Few materials cover such a range of real-world uses as polyethylene oxide. Its ability to thicken water with just a pinch puts it front and center in paint manufacture, cosmetics, toothpaste, and batteries. I’ve seen mining and oil drilling crews use it to cut down water usage by boosting mud viscosity, making drilling smoother and faster. In paper mills, it helps trap fine fibers, improving yield with less waste. Hospitals and clinics rely on PEO as a laxative base (PEG 3350 is popular), and dialysis filters often use crosslinked PEO membranes for stable separation of waste molecules from blood. Scientists mix biomedical-grade PEO into hydrogels for wound dressings, while hobbyists find it in modeling clays or slime. 3D printers even use it as a binder for powder beds. Across the board, its combination of solubility, non-toxicity, and ease of handling make it the behind-the-scenes backbone for many industries.

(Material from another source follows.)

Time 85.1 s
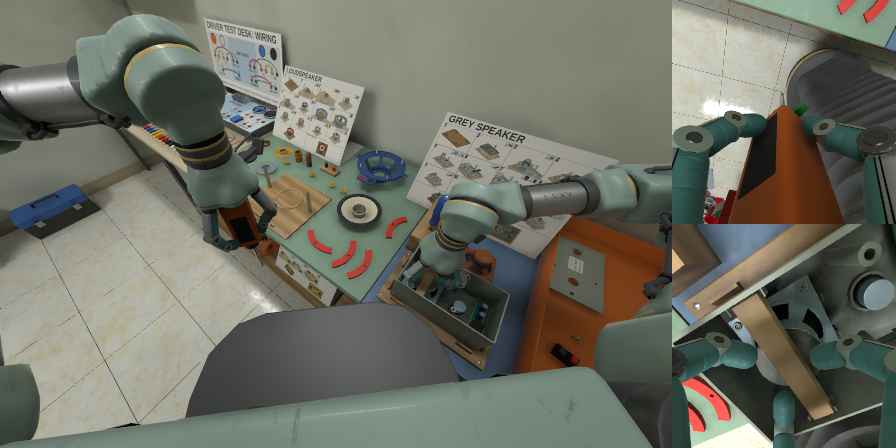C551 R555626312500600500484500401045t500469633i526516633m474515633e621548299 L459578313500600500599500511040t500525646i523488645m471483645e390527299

Research into PEO keeps branching out, especially in universities, where new work on drug delivery, smart materials, and water remediation makes headlines. Labs often try to graft reactive groups onto PEO for targeted drug release, or design hydrogels that mimic the softness and flexibility of biological tissue. Pharmaceutical companies experiment with blending PEO into tablet coatings to control pill dissolution and absorption rates. Green chemistry researchers push for bio-based production routes, cutting reliance on petroleum-derived ethylene oxide. Efforts to make biodegradable PEO analogs reflect the pressure from regulators and consumers alike to reduce waste. In materials science, custom block copolymers involving PEO as one phase enable the self-assembly of membranes, which could filter water or air more precisely. No matter where you stand, the amount of specialty hardware, talent, and data analysis that goes into PEO research has skyrocketed over the years, a testament to its ongoing significance.

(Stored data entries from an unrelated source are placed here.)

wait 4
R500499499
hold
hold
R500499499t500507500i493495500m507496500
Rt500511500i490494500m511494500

Toxicology studies on polyethylene oxide, especially at commercial molecular weights, show that it passes through the digestive system without getting absorbed in significant amounts. Animal studies suggest little to no buildup in tissues, and most oral ingestion—like in prescribed PEG 3350—ends up excreted in feces. Dermal and eye exposure carries low irritation risk; rare allergic reactions draw attention only in cases of medical device coatings or direct injection drugs. Environmental toxicity stays low, though freshwater bacteria and some aquatic life can break down PEO into smaller ethylene glycol units over weeks. Still, discharge of large amounts calls for control, since breakdown draws oxygen from the water. Regulatory agencies, including the US FDA, have green-lit PEO for use in foods, drugs, and cosmetics, reinforcing its low toxicity profile when used as intended. Having seen toxicity requests from government watchdogs, I know manufacturers need to back up low-risk claims with real batch and clinical data, especially as new applications—say, in wound healing or implantable hydrogels—come under public scrutiny.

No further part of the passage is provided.